Wednesday, October 19, 2011

Diet Update - Swallowing the Bitter Pill

Okay, it's more like swallowing the "digestive bitters" and about 30 pills a day. Ugh.

Just thought I'd share my supplements with you guys - in an effort to help you understand all this diet entails. As you can see, I am taking a little bit of everything, for a little bit of everything. People keep asking me if I think the diet is helping... but I can't figure out if it's the diet or all these pills!

I will say that the symptoms I struggled with before are gone (praise God!) but they've been replaced with "die off symptoms" from the parasites and yeast so I can't say I feel that much better. Until the exhaustion, achyness, stomach issues, and skin issues (apparently your skin is affected first when your body is flushing toxins out of its system) go away, I don't think I'm going to feel that much better. And until my other issues are resolved (which I talk about later in this post) and I am able to eat somewhat "normally" again - I won't feel like this was a success. My quality of life has got to improve before I can say this was "worth it".



I take a handful of pills 2 or 3 times a day, every day. Here's the rough part - I HATE swallowing pills. I didn't actually learn to swallow pills until I was about 14 - and as an adult I still gag almost every time I have to swallow them. So, between forcing down food I don't really like at every meal, and swallowing a bunch of pills that make me gag - I don't really enjoy lunch or dinnertime anymore.

There's also this disgusting liquid stuff called "digestive bitters" that are supposed to help with digestion. Not only is it super bitter - but the taste stays in your mouth for several minutes even after drinking water. BLECH!

My favorite "means of torture" though - are these little vials...



They're a homeopathic prescription for Candida Albicans. The ingredients are - Candida Albicans, Demineralized water, and Ethanol. Yes, I said ETHANOL! (Isn't that what they put in gasoline?!) Every 3 days I have to pour a vial under my tongue and hold it there for 1 full minute before swallowing. It burns like FIRE, and breathing with it in my mouth is like breathing in a bottle of liquor. Rusty says I smell like I've been taking shots once I get it down. It is super disgusting, and as an added bonus it makes me sick for 1 to 2 days after I take it, each time I take it (fun, fun, fun!)

But the worst part of all this, is what is missing. If you've read my last few blogs, then you know that on top of being diagnosed with Candida overgrowth (yeast) in my intestines, tissues and bloodstream AND a gluten and dairy intolerance AND parasites - I was also diagnosed with a seratonin deficiency AND adrenal fatigue. For those of you who don't know what that means - the seratonin deficiency can cause sleep issues and depression, and the adrenal fatigue can cause mood swings, angry outbursts, depression, feelings of emptyness, severe fatigue, mental fog/memory problems, decreased ability to handle stress, and the list goes on and on and on.

I've actually been diagnosed with this issue before, but I didn't realize the full affect of it (I was told it just made me tired). I was so thankful to have an explanation for the way I'd been feeling the past couple of years! I just knew that my emotional state was not "normal" for me. It had gotten bad enough that I'd started telling Rusty that I felt like something was wrong. I cried much more than I should - but tried to blame it on "homesickness" because we were living in Michigan. I was exhausted all the time, but thought it was just the cloudy weather up north. I felt overwhelmed and inadequate on a regular basis. Our Thailand trip was really a "red flag",  because I struggled to feel excited about things that would normally THRILL me in the past. I just kept telling Rusty, "Emotionally, I don't feel like myself.

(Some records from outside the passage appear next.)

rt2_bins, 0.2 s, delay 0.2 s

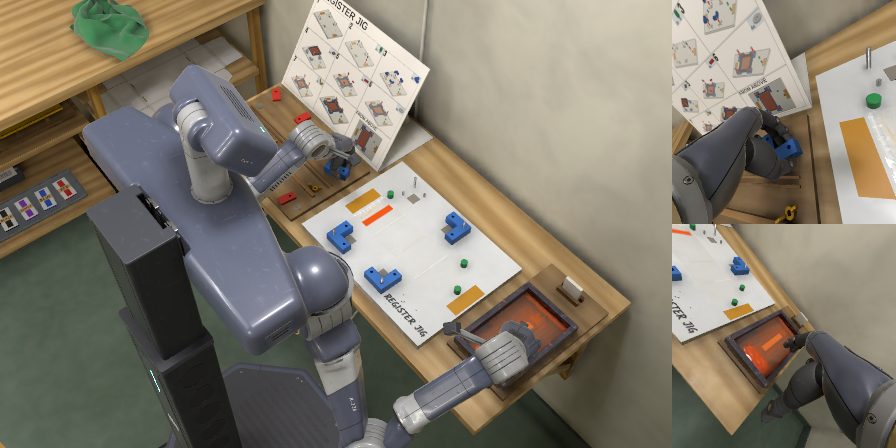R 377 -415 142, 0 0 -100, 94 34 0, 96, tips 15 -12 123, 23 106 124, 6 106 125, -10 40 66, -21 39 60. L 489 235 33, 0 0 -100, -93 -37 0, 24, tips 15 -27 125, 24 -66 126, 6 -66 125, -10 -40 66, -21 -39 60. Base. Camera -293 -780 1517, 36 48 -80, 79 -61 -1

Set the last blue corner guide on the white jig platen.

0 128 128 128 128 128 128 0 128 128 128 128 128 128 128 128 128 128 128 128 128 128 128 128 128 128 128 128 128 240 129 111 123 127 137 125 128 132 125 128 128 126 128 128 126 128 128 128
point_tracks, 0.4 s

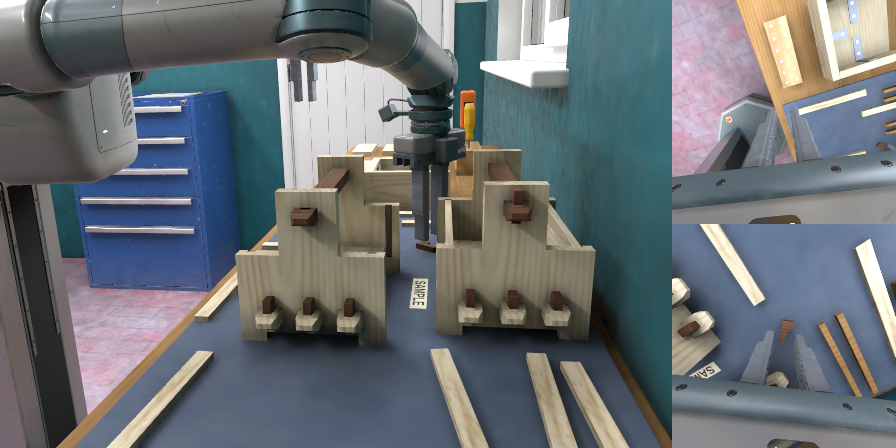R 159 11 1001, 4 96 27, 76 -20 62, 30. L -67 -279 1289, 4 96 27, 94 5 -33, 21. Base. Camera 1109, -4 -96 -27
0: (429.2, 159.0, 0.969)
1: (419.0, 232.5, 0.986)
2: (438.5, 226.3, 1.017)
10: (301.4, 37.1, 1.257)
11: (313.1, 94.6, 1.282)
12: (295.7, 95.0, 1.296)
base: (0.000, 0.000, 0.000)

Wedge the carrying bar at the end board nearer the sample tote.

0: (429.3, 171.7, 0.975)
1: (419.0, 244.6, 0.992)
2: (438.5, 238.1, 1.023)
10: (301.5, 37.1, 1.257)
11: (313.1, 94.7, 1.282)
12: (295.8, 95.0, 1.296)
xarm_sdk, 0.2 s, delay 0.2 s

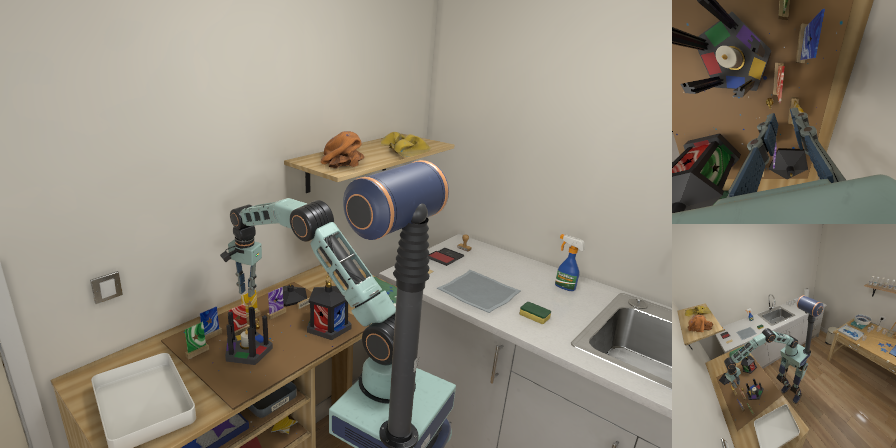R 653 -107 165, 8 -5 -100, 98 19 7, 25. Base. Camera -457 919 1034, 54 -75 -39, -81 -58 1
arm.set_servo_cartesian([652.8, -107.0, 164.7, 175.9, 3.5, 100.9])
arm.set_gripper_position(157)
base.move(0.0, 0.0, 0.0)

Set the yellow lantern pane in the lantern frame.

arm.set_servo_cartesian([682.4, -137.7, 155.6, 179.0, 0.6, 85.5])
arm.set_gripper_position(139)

I feel empty... too even-kill." Many days, I felt like I was just "going through the motions".

The problem is, in this crazy, long, expensive list of supplements (pictured above), there wasn't even ONE to help with my adrenal fatigue!! The past 19 days have literally been HELL for me and my husband, because of the emotional rollercoaster I've been on. If this diet is enough to make someone otherwise healthy and balanced, irritable, depressed, or angry - imagine what is does to someone with emotional issues! But instead of understanding what was going on in my body - the whole time I thought I was just a raging #*&%! and a terrible wife. I had no idea my issues weren't being treated at ALL! (Apparently, the natural health practitioner just forgot to add that treatment in!)

To say that I'm frustrated would be an understatement. 2 and 1/2 weeks of fighting so hard for my health (after 18+ months of sickness and crazy symptoms), and I had no idea one of my biggest problems wasn't even being addressed. I am thankful I called the natural health practitioner back to ask specifically which supplement was for my adrenal fatigue - otherwise this may never have been treated!

I am hoping, and praying, that once my new supplements arrive (hopefully this week) I will start to feel more balanced (and sane) again! I desperately want to feel like my old self - for my sake and for my husband's! I have been fighting so hard to find JOY for so long, and I'm thankful that now I know what the problem was. It wasn't the condition of my heart - it was just the condition of my adrenal glands!